What challenges should you get prepared for?

Here are 2 potential “dares” to ponder upon:
 

  • first of all, integrating your current Drupal data into a blockchain system won't be quite a “piece of cake”
  • secondly, getting the consensus of all the participants (say users whose data would be easily accessible network-wide) is also a serious issue to consider
     

4. Drupal Development Efforts in this Direction: The Blockchain Module

This duo — Drupal and Blockchain — has generated quite a lot of talk these years. And quite a handful of promising initiatives and even prototypes have been presented (integrations with Etherium and bitcoin...)

From all these initiatives of the Drupal community, I've decided to put the spotlight onto the Blockchain module (not yet covered by Drupal's privacy policy).

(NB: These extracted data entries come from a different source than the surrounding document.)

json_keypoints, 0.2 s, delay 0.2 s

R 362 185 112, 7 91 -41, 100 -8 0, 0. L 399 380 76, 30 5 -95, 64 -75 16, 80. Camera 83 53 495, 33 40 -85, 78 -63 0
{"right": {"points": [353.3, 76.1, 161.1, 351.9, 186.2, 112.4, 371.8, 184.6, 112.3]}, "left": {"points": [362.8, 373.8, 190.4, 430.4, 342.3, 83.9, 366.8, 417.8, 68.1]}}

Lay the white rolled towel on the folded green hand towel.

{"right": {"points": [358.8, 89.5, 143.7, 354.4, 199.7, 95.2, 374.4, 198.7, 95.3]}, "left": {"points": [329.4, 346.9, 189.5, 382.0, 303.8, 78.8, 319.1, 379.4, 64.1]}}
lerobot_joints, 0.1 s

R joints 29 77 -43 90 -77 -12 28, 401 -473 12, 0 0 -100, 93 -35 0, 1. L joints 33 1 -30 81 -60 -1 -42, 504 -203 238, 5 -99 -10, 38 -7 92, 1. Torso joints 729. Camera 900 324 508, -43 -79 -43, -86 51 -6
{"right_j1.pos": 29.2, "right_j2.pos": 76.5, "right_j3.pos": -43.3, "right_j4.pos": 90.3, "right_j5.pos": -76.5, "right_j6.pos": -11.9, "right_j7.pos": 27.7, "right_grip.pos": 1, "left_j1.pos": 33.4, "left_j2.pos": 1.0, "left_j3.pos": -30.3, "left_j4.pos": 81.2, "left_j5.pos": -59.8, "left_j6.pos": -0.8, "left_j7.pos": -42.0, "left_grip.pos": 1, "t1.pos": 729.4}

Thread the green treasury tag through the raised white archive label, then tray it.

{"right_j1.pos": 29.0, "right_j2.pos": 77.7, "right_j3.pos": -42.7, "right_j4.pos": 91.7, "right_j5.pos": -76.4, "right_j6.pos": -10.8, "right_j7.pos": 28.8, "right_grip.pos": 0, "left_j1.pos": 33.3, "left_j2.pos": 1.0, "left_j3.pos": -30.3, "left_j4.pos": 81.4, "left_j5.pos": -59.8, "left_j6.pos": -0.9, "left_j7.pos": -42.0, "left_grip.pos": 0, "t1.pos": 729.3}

Take it as a “scaffolding” to support your future “Drupal on Blockchain” architectures. It provides the functionality you need to:
 

  • set up your Drupal installations as blockchain nodes; ”nodes” that are independent, meaning they can get configured independently
  • ensure that your newly set up nodes are compatible with each other
     

The END!

This is the “why, how and at what costs” of this topic. One which has been on the lips (and on the Drupalcon slides) of members of the Drupal community for quite a while now.

What do you think?

Would such a decentralized Drupal on Blockchain architecture suit your own project's needs and constraints? Would you trade your central point of storage for the convenience of automated content synchronization?